Ai sensi dell’articolo 2087 del codice civile, la Suprema Corte ha ricordato che questo lascia a carico del datore di lavoro l’obbligo di tutelare l’integrità fisica e la personalità morale del lavoratore. Le misure che i datori di lavoro dovrebbero adottare sono state, secondariamente ben delineate dalla Corte d’appello di Milano nella sentenza n. 555/2022:

  • le misure tassativamente imposte al datore di lavoro dalla legge;
  • le misure generiche previste dalla comune prudenza;
  • tutte le ulteriori misure che in concreto si rendono necessarie.

Perché è importante l’ultima ordinanza della Corte di Cassazione in merito?

Questa ultima ordinanza che abbiamo citato all’inizio di questo approfondimento diventa una notizia per il fatto che, nelle sue motivazioni, inverte l’onere della prova.


Non sarà più il lavoratore, certamente malato, ma svantaggiato, a dover dimostrare il nesso tra causa lavorativa (condizioni di lavoro nocive/rischiose) ed effetto (la malattia acclarata), bensì, al contrario, il datore di lavoro/impresa che dovrà dimostrare di avere effettuato la “valutazione del rischio occupazionale per la salute e la sicurezza” e di avere messo in atto le precauzioni e le misure organizzative per “la gestione, intesa come riduzione e/o abbattimento, di quel rischio occupazionale per la salute e la sicurezza”, come previsto, peraltro, da numerose leggi in materia di salute e sicurezza sul lavoro nel tempo succedutesi.
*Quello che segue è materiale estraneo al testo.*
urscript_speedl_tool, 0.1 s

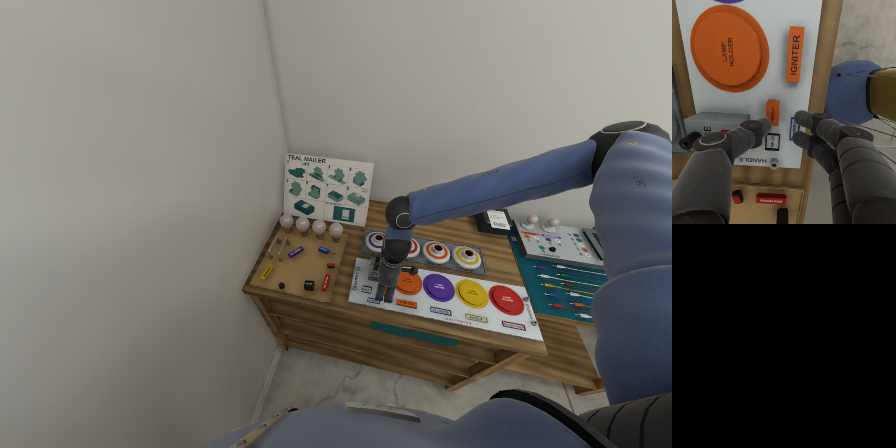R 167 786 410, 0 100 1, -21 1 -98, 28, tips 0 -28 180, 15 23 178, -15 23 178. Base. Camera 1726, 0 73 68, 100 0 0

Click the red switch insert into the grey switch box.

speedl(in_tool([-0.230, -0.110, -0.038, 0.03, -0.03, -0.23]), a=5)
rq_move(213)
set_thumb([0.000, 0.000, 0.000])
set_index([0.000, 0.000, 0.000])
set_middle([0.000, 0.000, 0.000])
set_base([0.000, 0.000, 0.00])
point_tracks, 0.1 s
La disciplina in questione è la cosiddetta medicina legale occupazionale, sulla base della quale avviene la valutazione del nesso causa – effetto nelle malattie da lavoro.

Se consideriamo, poi, lo stress lavoro correlato nel settore sanitario, il dato importante riguarda il fatto che il rischio specifico occupazionale per la salute e per la sicurezza risultava, fino a poco tempo fa, praticamente inesistente.